# Thread: Trig Expressions and Identities.

1. ## Trig Expressions and Identities.

1. Mulitply and simplify-
cosXsinX(secX-cscX)
I got 1 by turning it into 1 but Im not 100% sure.

2. Simplify expression-
(15tanXcscX-3cscX)/(9tanXcscX-3cscX)

3. Establish the Indentity
(1-sin2X)/(sinX-cscX)=-sinX

4. Establish the identity
cotX(cotX+tanX)=csc^2X

5. Establish the indentity
1- (cos^2X/1+sinX)=sinX

6. (sinX)/(1+cosX)+(1+cosX)/(sinX)= 2cscX

I've been working on this forever and cant seem to get these answers, any help is awesome! THANKS SO MUCH

2. Originally Posted by amanda0603
1. Mulitply and simplify-
cosXsinX(secX-cscX)
I got 1 by turning it into 1 but Im not 100% sure.
I'm sorry, but I don't understand what this means...? I mean, yes, you can "turn it into 1" and thus "get" 1, but what was your mathematical reasoning for "turning" something into some value you picked?

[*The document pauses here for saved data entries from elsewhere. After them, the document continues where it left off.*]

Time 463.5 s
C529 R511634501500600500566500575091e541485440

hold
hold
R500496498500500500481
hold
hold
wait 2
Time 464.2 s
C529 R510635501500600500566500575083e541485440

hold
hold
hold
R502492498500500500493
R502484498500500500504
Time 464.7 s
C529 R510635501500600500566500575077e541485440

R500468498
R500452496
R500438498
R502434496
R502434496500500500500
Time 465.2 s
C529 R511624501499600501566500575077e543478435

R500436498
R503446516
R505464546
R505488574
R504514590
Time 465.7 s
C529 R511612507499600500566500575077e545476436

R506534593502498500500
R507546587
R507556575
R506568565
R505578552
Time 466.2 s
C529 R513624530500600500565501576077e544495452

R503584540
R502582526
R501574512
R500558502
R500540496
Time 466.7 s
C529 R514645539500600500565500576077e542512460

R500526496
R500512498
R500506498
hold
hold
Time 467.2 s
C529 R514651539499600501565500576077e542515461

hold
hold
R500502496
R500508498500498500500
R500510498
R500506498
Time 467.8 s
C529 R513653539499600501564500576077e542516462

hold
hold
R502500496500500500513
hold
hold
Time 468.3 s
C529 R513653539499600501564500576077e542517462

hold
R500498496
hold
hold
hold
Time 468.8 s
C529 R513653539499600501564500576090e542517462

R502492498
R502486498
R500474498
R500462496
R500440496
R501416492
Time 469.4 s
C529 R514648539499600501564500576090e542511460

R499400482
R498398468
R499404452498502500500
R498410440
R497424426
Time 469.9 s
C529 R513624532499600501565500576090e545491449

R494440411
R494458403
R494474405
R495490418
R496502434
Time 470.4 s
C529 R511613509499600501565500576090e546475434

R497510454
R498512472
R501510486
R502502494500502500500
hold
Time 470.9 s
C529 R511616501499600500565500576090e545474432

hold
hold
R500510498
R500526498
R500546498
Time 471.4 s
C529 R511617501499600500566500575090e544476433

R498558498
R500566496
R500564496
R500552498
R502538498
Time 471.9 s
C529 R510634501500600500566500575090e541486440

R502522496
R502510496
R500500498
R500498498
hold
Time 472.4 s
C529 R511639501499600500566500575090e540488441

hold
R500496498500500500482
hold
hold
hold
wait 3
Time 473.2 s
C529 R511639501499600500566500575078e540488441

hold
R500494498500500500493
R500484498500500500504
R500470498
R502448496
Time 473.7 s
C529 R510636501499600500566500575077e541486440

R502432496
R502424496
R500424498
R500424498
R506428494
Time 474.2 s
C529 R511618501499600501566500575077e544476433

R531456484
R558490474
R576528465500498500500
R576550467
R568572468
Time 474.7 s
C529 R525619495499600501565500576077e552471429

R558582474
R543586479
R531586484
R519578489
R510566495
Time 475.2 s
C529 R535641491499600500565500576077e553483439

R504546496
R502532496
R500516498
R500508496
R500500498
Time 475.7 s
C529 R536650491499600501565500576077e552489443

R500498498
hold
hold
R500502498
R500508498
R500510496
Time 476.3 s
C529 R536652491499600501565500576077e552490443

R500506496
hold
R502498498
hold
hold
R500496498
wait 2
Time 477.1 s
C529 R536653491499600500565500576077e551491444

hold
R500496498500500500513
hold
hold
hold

A good way to start is to convert everything into sines and cosines:

. . . . .$\displaystyle \left(\cos(x)\sin(x)\right)\left(\frac{1}{\cos(x)} \, -\, \frac{1}{\sin(x)}\right)$

. . . . .$\displaystyle \left(\frac{\cos(x)\sin(x)}{1}\right)\left(\frac{\ sin(x)\, -\, \cos(x)}{\cos(x)\sin(x)}\right)$

How did you go from the above to "1"?

Originally Posted by amanda0603
2. Simplify expression-
(15tanXcscX-3cscX)/(9tanXcscX-3cscX)
Factor, and then see what you can do with whatever is left:

. . . . .$\displaystyle \frac{3\csc(x)\left(5\tan(x)\, -\, 1\right)}{3\csc(x)\left(3\tan(x)\, -\, 1\right)}$

. . . . .$\displaystyle \frac{5\tan(x)\, -\, 1}{3\tan(x)\, -\, 1}$

I don't know how "simplified" your book wants you to go, so you'll have to decide where to go from the above.

Originally Posted by amanda0603
3. Establish the Indentity
(1-sin2X)/(sinX-cscX)=-sinX
The customary technique is to work on the more-complicated side, converting everything to sines and cosines, usually, and applying whatever identities seem useful.

. . . . .$\displaystyle \frac{1\, -\, \sin(2x)}{\sin(x)\, -\, \frac{1}{\sin(x)}}$

. . . . .$\displaystyle \frac{\left(1\, -\, 2\sin(x)\cos(x)\right)}{\left(\frac{\sin^2(x)\, -\, 1}{\sin(x)}\right)}$

. . . . .$\displaystyle \left(\frac{1\, -\, 2\sin(x)\cos(x)}{1}\right)\left(-\frac{\sin(x)}{\cos^2(x)}\right)$

...and so forth.

Originally Posted by amanda0603
4. Establish the identity
cotX(cotX+tanX)=csc^2X
The left-hand side would appear to be the more-complicated one, so:

. . . . .$\displaystyle \left(\frac{\cos(x)}{\sin(x)}\right)\left(\frac{\c os(x)}{\sin(x)}\, +\, \frac{\sin(x)}{\cos(x)}\right)$

. . . . .$\displaystyle \left(\frac{\cos(x)}{\sin(x)}\right)\left(\frac{\c os^2(x)\, +\, \sin^2(x)}{\sin(x)\cos(x)}\right)$

. . . . .$\displaystyle \left(\frac{\cos(x)}{\sin(x)}\right)\left(\frac{1} {\sin(x)\cos(x)}\right)$

...and so forth.

Originally Posted by amanda0603
5. Establish the indentity
1- (cos^2X/1+sinX)=sinX
Again, the left-hand side appears to be more complex, so:

. . . . .$\displaystyle 1\, -\, \frac{1\, -\, \sin^2(x)}{1\, +\, \sin(x)}$

. . . . .$\displaystyle 1\, -\, \frac{(1\, -\, \sin(x))(1\, +\, \sin(x))}{1\, +\, \sin(x)}$

...and so forth.

Originally Posted by amanda0603
6. (sinX)/(1+cosX)+(1+cosX)/(sinX)= 2cscX
What were this instructions on this one? What have you tried? How far have you gotten? Where are you stuck?

Originally Posted by amanda0603
I've been working on this forever
In future, it might help if you showed that work, so that we can "see" where you're having trouble and then provide intelligent advice. Thank you!